Walker is president of Students for Soldiers, which originally started in 2013. The club served as a way for BC students to show their gratitude to veterans by volunteering in the community with veterans, hearing their stories, fundraising to support them, and assembling care packages for them. While the club had been active at the beginning of first semester last year, Walker was puzzled to find out that going into second semester the club had been deactivated due to unfulfilled requirements within the Office of Student Involvement system. Undeterred, she tried to contact the president of the club to no avail before contacting OSI directly. After formally hearing from OSI that the club had been deactivated, Walker gained the office’s permission to restart Students for Soldiers.
Walker hopes to reinvent the club with a particular focus on directly meeting with veterans as opposed to fundraising. The club is currently working on how to become involved with an annual charity dinner that takes place for veterans in the Boston area. She’s always had a passion for art, soldiers, and veterans and wanted to find a way to work with them at BC. Her own grandfather was in the International Guard and Walker herself wants to be a military doctor potentially in the army sector after going to medical school.

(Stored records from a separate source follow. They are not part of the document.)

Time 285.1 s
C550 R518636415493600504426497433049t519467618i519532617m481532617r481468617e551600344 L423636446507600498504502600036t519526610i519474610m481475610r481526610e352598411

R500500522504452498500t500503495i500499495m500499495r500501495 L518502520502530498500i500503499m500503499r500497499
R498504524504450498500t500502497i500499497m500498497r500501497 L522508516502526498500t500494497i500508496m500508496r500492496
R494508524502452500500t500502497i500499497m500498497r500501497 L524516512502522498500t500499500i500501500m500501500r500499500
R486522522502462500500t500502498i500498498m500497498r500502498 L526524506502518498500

She is confident that the military will always have a role in her life and credits Students for Soldiers for setting her off in the right direction. After graduating from BC, she plans to go to medical school, particularly the F. Edward Hebert School of Medicine at the Uniformed Services University. If not there, Walker hopes to go to medical school back in her hometown of Chicago and then join the military afterward. The idea of performing service for others as a career is non-negotiable in her mind.
Her desire to help those around her extends beyond her studies and even Students for Soldiers. During her freshman year, she went on a medical mission trip to Peru, where she worked with people who did not have access to clean drinking water. While at an orphanage there, she met a little girl who was visibly enchanted by her camera. Walker proceeded to show the girl her camera and they even ended up taking a selfie together.

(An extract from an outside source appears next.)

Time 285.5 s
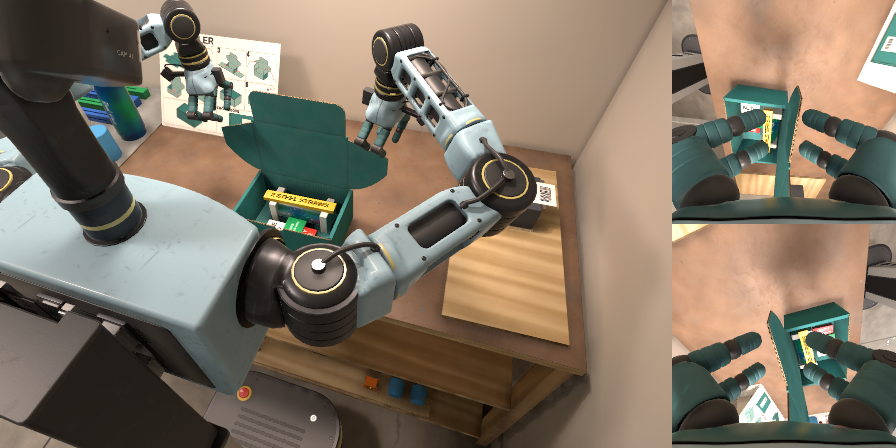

“It hit me that something like a camera, something that was so common to me and that I hadn’t thought twice about, was so mesmerizing to this little girl who had never seen one before,” Walker said.

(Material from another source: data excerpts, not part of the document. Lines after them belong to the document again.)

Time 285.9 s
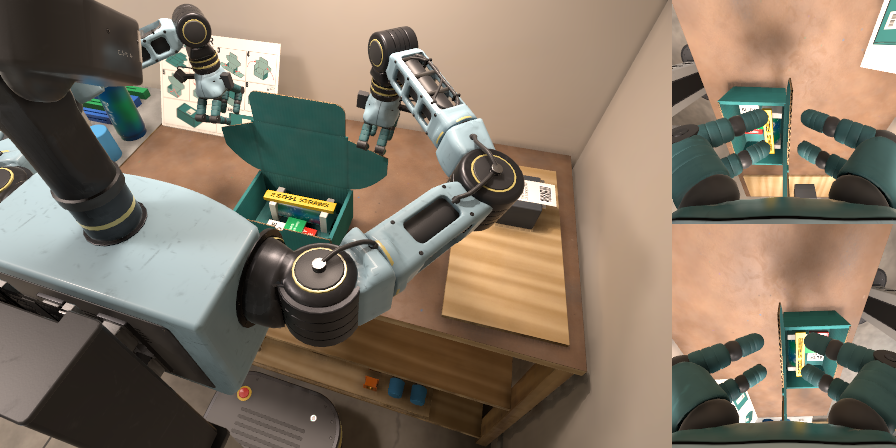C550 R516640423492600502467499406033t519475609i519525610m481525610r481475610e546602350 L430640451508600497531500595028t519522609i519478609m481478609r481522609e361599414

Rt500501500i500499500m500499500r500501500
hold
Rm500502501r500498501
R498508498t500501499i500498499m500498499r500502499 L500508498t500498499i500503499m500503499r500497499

She volunteered throughout her her junior year at St. Elizabeth’s Hospital and this past summer also volunteered at a hospital in Colorado, where she gained experience in an emergency room working with people with traumatic brain injuries. One particular instance that stuck with her involved a newborn baby that kept having seizures and the doctors could not identify a cause. What really moved her about this situation was the fact that she never found out what happened to the baby, which bothered her deeply. Even though doctors never usually see a patient through their ordeal in an emergency room and beyond, she feels prepared to face these sorts of gruesome situations and is not repelled by trauma due to her own history of spinal trauma.
Her work with patients with traumatic brain injuries over the summer at the hospital in Colorado through the Breckenridge Outdoor Education Center involved her taking them mountain biking and climbing, things they normally could not do from their wheelchairs if the program had not offered them the chance.
“I want to be able to help people who have had traumatic situations like that just because I know what it was like and I know how frustrating it was to go through something like that at such a young age,” Walker said.
With her time at BC winding down, she has taken advantage of many opportunities to enhance her spiritual growth. She dabbled in the Buddhism club freshman year and now studies it further in a class, which has impacted her. She was a leader for Kairos and loved how the experience emphasized connection with others. While she is a little sad to leave BC, she is excited to start her career in the real world and help others in a bigger way.
“I feel like my life would be wasted if I didn’t use the blessings that I have to do good for others,” she said.